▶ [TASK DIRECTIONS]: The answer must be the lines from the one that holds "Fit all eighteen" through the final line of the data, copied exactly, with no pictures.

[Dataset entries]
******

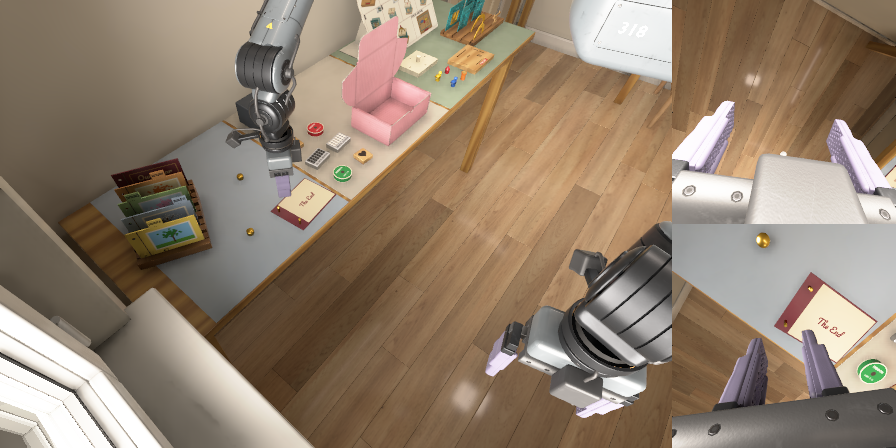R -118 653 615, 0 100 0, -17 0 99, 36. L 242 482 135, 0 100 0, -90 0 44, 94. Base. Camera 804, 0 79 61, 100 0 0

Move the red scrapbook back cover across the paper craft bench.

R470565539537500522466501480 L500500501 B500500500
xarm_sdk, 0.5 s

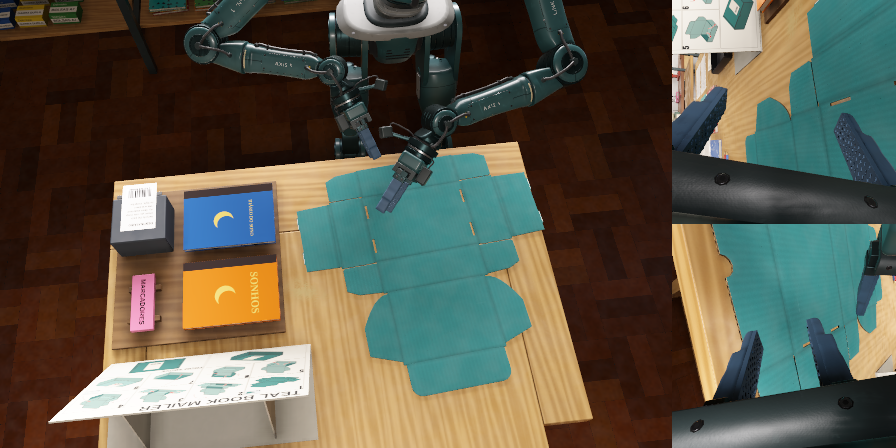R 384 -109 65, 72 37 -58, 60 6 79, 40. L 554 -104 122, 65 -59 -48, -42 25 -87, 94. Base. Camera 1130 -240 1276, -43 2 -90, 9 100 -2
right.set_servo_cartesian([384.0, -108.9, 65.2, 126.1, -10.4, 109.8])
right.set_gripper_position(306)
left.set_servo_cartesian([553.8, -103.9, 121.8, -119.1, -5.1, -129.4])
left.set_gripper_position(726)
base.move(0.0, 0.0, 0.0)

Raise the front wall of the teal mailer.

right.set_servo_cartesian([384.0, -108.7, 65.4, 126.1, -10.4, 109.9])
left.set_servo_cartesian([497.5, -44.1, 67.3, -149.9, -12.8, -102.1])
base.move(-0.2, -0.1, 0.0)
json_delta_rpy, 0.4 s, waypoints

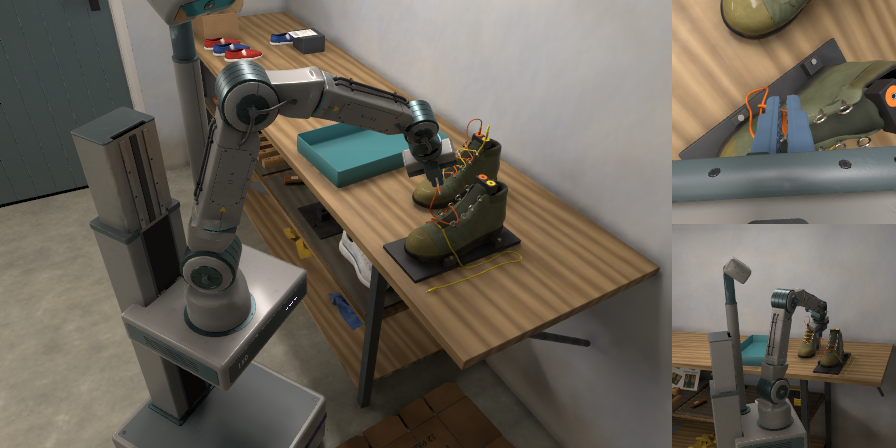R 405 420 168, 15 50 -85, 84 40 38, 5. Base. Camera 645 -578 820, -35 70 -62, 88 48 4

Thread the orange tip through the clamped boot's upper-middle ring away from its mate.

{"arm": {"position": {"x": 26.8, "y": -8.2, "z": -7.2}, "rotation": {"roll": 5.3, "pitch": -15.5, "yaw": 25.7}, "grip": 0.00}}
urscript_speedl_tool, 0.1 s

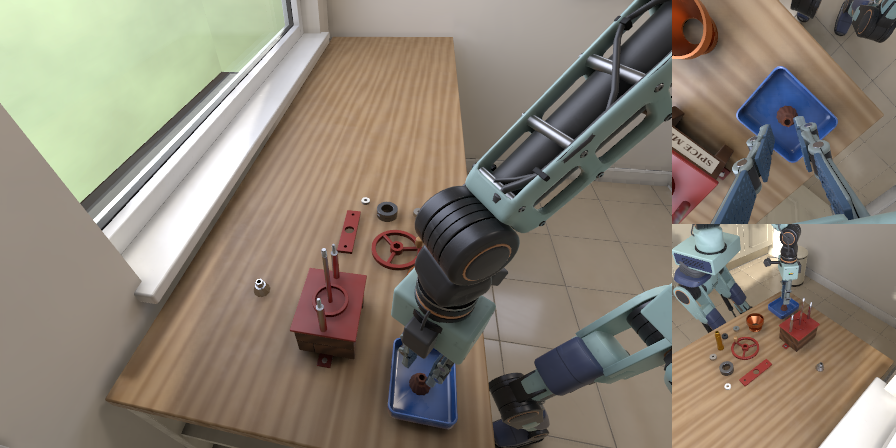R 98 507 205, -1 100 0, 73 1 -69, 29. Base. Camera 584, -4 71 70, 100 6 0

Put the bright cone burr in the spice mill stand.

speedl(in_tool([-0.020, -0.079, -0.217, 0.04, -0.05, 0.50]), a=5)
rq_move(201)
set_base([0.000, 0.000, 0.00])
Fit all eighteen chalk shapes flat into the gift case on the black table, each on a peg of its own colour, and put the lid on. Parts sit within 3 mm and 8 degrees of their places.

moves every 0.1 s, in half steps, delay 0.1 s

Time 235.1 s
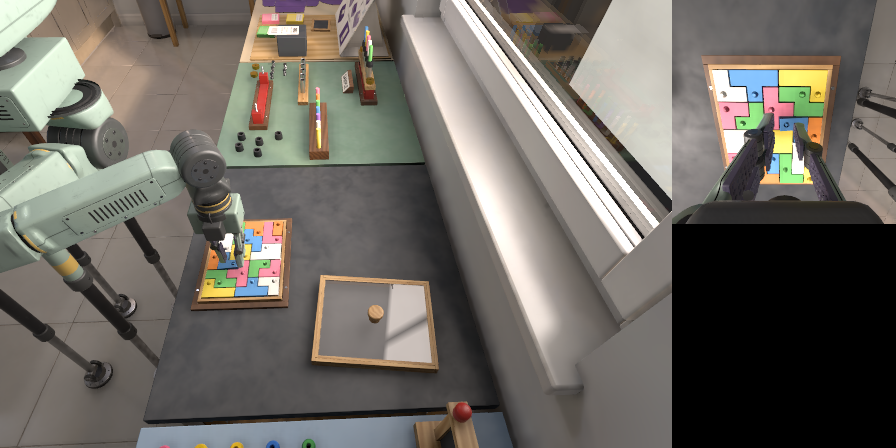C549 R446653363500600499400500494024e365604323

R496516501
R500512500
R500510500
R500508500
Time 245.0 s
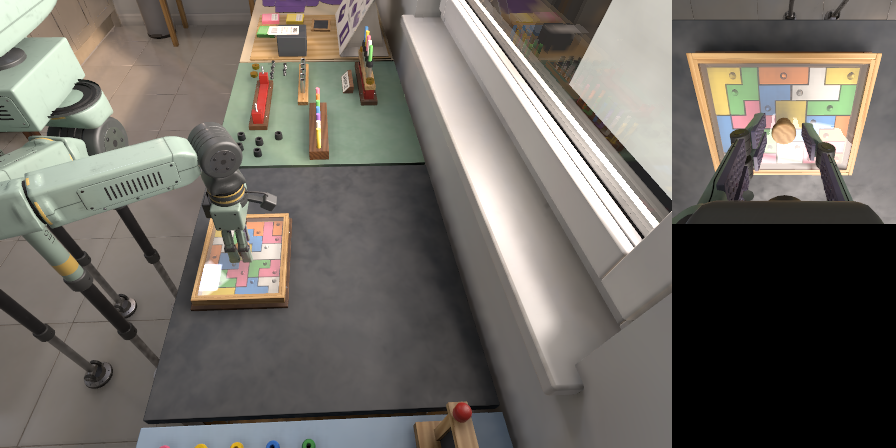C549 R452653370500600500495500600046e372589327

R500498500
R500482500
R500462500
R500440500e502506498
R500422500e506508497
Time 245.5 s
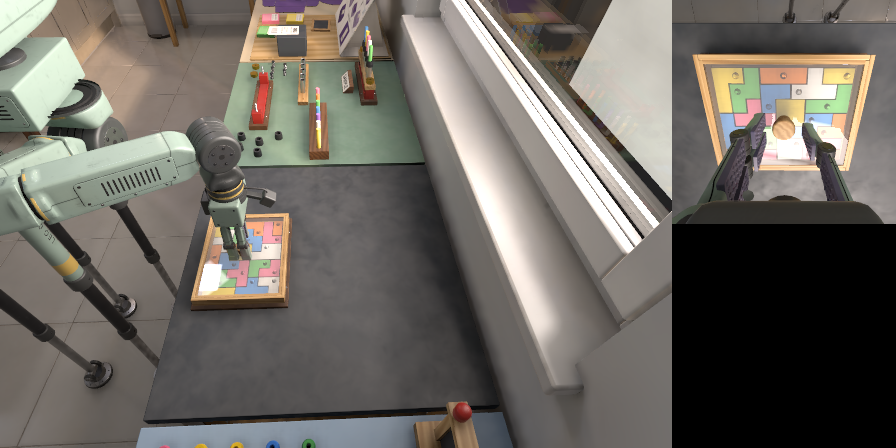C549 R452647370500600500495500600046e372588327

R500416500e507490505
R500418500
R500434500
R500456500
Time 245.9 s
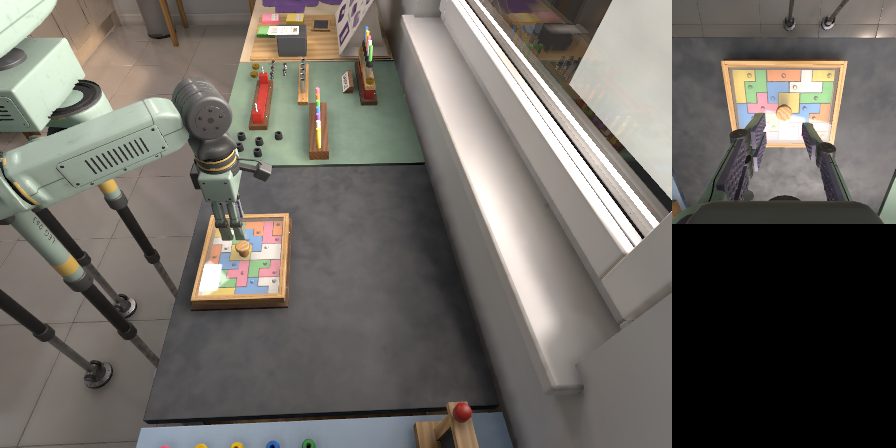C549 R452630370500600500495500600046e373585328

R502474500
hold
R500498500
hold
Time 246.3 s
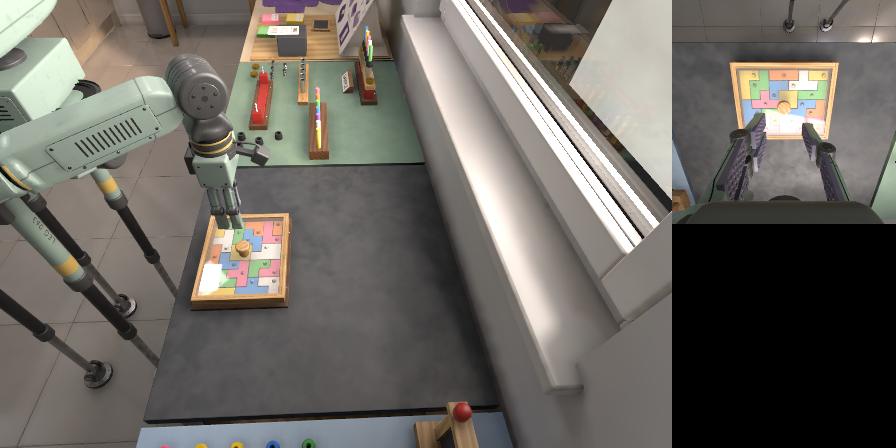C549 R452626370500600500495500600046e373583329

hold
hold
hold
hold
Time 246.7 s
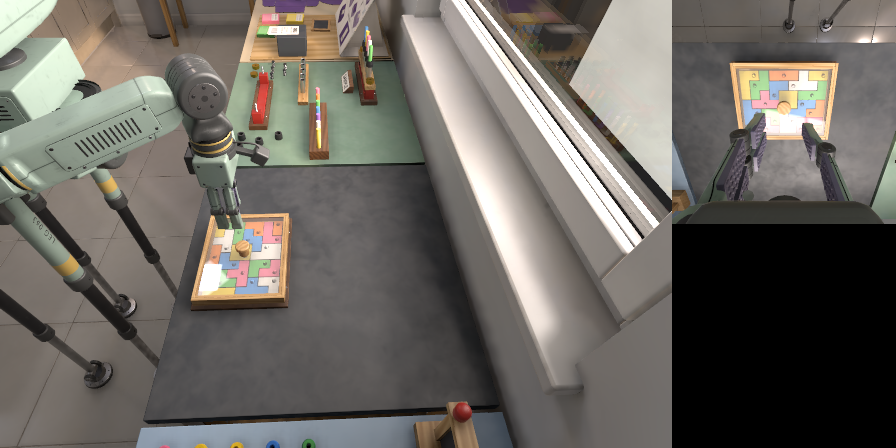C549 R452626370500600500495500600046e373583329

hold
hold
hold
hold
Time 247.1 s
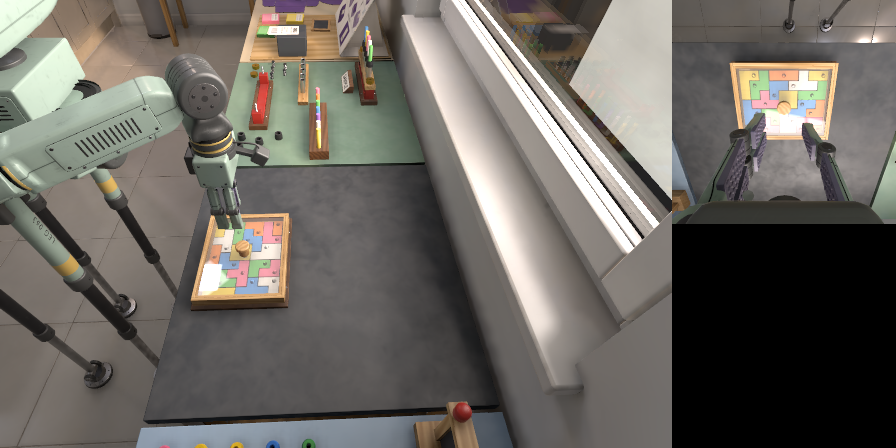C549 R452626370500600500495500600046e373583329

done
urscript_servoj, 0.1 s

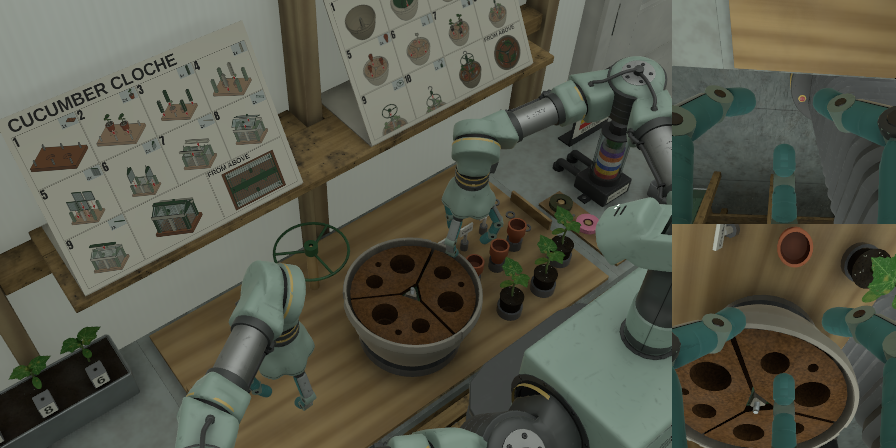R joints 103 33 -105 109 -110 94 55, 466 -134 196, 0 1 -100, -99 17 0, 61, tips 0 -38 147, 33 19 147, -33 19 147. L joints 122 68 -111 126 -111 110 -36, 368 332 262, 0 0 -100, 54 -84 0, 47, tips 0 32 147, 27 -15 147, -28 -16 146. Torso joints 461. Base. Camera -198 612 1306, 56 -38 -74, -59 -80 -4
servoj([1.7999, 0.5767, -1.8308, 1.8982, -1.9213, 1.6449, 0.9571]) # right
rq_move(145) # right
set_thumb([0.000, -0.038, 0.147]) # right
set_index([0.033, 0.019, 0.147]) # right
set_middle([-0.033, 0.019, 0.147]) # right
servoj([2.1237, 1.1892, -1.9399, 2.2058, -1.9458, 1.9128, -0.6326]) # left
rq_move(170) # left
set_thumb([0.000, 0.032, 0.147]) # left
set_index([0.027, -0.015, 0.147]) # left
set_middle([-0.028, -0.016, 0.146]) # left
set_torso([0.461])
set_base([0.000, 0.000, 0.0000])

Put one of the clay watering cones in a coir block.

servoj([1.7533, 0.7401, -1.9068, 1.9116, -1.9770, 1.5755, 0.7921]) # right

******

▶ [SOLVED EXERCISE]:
Fit all eighteen chalk shapes flat into the gift case on the black table, each on a peg of its own colour, and put the lid on. Parts sit within 3 mm and 8 degrees of their places.

moves every 0.1 s, in half steps, delay 0.1 s

Time 235.1 s
C549 R446653363500600499400500494024e365604323

R496516501
R500512500
R500510500
R500508500
Time 245.0 s
C549 R452653370500600500495500600046e372589327

R500498500
R500482500
R500462500
R500440500e502506498
R500422500e506508497
Time 245.5 s
C549 R452647370500600500495500600046e372588327

R500416500e507490505
R500418500
R500434500
R500456500
Time 245.9 s
C549 R452630370500600500495500600046e373585328

R502474500
hold
R500498500
hold
Time 246.3 s
C549 R452626370500600500495500600046e373583329

hold
hold
hold
hold
Time 246.7 s
C549 R452626370500600500495500600046e373583329

hold
hold
hold
hold
Time 247.1 s
C549 R452626370500600500495500600046e373583329

done
urscript_servoj, 0.1 s

R joints 103 33 -105 109 -110 94 55, 466 -134 196, 0 1 -100, -99 17 0, 61, tips 0 -38 147, 33 19 147, -33 19 147. L joints 122 68 -111 126 -111 110 -36, 368 332 262, 0 0 -100, 54 -84 0, 47, tips 0 32 147, 27 -15 147, -28 -16 146. Torso joints 461. Base. Camera -198 612 1306, 56 -38 -74, -59 -80 -4
servoj([1.7999, 0.5767, -1.8308, 1.8982, -1.9213, 1.6449, 0.9571]) # right
rq_move(145) # right
set_thumb([0.000, -0.038, 0.147]) # right
set_index([0.033, 0.019, 0.147]) # right
set_middle([-0.033, 0.019, 0.147]) # right
servoj([2.1237, 1.1892, -1.9399, 2.2058, -1.9458, 1.9128, -0.6326]) # left
rq_move(170) # left
set_thumb([0.000, 0.032, 0.147]) # left
set_index([0.027, -0.015, 0.147]) # left
set_middle([-0.028, -0.016, 0.146]) # left
set_torso([0.461])
set_base([0.000, 0.000, 0.0000])

Put one of the clay watering cones in a coir block.

servoj([1.7533, 0.7401, -1.9068, 1.9116, -1.9770, 1.5755, 0.7921]) # right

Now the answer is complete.